Le parallèle entre cette structure névrotique et l’impossibilité pour l’humanité de renoncer à la viande, au moment où non seulement elle peut mais doit s’en passer pour des raisons impératives qui engagent son avenir même, est frappant. Comment expliquer cette singulière résistance alors que des arguments rationnels d’ordre écologique, sanitaire et éthique commandent l’abandon de l’élevage ? Longtemps, les humains durent se nourrir de ce qu’ils trouvaient, pratiquant le charognage, la cueillette, la chasse de survie. L’humanité fut, à l’égard de la nourriture, dans une situation en tout point différente de celle qui est la sienne aujourd’hui. Mais c’est au moment où elle pouvait se passer de chair animale qu’elle universalisa un système, devenu gigantesque, en raison d’une demande pléthorique que servent des avancées scientifiques et techniques.
Louanges un peu maniaques
Une simple affaire de cuisine et de goût ne saurait expliquer chez certains la panique, chez d’autres la virulence que suscite la perspective d’une fin de la boucherie, alors que celle-ci n’a plus rien à mettre à son crédit. La filière bouchère n’en vient-elle pas à brandir, tel un argument dirimant, l’entretien des prairies ?

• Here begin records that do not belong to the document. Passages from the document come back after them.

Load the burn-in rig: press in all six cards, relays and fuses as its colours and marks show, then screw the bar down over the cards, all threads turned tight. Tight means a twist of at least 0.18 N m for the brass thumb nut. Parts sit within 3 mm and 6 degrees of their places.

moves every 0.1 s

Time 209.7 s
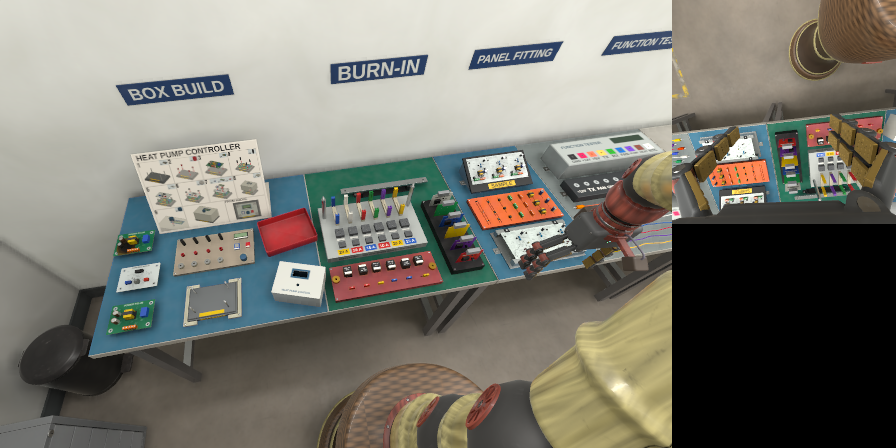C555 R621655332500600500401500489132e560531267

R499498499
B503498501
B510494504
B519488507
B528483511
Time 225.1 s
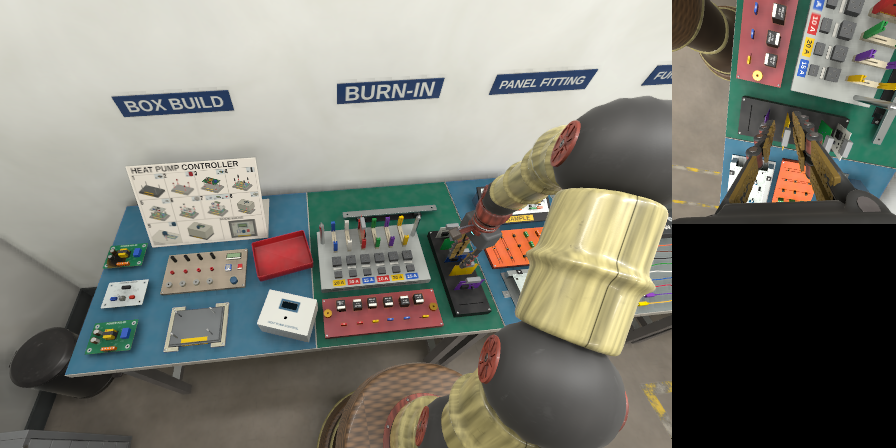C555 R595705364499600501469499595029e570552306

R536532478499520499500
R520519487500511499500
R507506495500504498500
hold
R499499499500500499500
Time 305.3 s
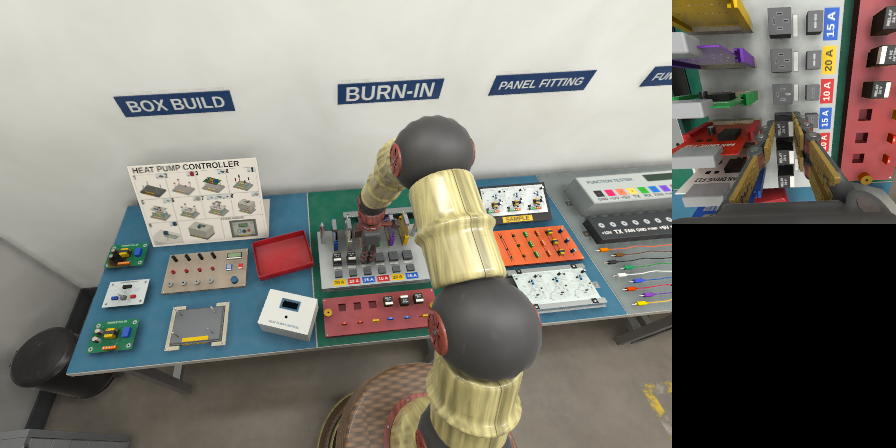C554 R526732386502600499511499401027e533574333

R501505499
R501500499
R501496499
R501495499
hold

Pourtant, derrière cette image d’Epinal se profile la lointaine déforestation nécessitée par la culture des tourteaux de soja ; derrière le calme des étals, le bruit sourd des animaux qui s’effondrent ; derrière les produits laitiers, le veau, l’agneau et le chevreau, tués dès après la montée de lait ou envoyés dans des « ateliers d’engraissement » – toutes choses que les défenseurs de « la viande » laissent dans l’ombre. Ils concourent ainsi à faire de ce terme un pur signifiant qui ne renvoie qu’à lui-même, une tautologie. Car il ne s’agit jamais que d’évoquer des denrées désormais impassibles, livrées à la cuisine aux louanges un peu maniaques dont elle fait l’objet dès lors qu’elle est carnée.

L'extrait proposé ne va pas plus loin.